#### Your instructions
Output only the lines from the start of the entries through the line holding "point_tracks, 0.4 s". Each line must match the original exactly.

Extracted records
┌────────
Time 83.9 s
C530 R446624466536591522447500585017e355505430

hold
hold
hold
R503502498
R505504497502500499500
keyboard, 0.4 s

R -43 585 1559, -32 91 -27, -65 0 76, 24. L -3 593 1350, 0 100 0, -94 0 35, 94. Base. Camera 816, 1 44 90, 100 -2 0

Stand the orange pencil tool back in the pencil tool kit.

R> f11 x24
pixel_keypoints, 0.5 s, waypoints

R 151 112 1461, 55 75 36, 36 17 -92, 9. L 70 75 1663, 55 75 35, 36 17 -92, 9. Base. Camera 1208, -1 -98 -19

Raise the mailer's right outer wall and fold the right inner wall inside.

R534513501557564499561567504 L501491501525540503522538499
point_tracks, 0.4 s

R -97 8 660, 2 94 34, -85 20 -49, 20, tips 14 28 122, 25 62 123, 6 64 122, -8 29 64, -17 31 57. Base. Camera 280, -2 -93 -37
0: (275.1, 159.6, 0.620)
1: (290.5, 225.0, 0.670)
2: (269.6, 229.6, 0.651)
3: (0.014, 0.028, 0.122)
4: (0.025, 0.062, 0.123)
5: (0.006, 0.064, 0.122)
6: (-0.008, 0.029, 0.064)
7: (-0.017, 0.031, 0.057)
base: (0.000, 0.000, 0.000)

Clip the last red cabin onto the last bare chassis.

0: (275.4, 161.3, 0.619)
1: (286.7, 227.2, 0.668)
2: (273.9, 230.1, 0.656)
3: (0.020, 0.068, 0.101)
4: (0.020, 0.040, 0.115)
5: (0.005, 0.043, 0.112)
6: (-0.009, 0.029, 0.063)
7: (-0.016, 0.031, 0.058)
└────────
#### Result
Time 83.9 s
C530 R446624466536591522447500585017e355505430

hold
hold
hold
R503502498
R505504497502500499500
keyboard, 0.4 s

R -43 585 1559, -32 91 -27, -65 0 76, 24. L -3 593 1350, 0 100 0, -94 0 35, 94. Base. Camera 816, 1 44 90, 100 -2 0

Stand the orange pencil tool back in the pencil tool kit.

R> f11 x24
pixel_keypoints, 0.5 s, waypoints

R 151 112 1461, 55 75 36, 36 17 -92, 9. L 70 75 1663, 55 75 35, 36 17 -92, 9. Base. Camera 1208, -1 -98 -19

Raise the mailer's right outer wall and fold the right inner wall inside.

R534513501557564499561567504 L501491501525540503522538499
point_tracks, 0.4 s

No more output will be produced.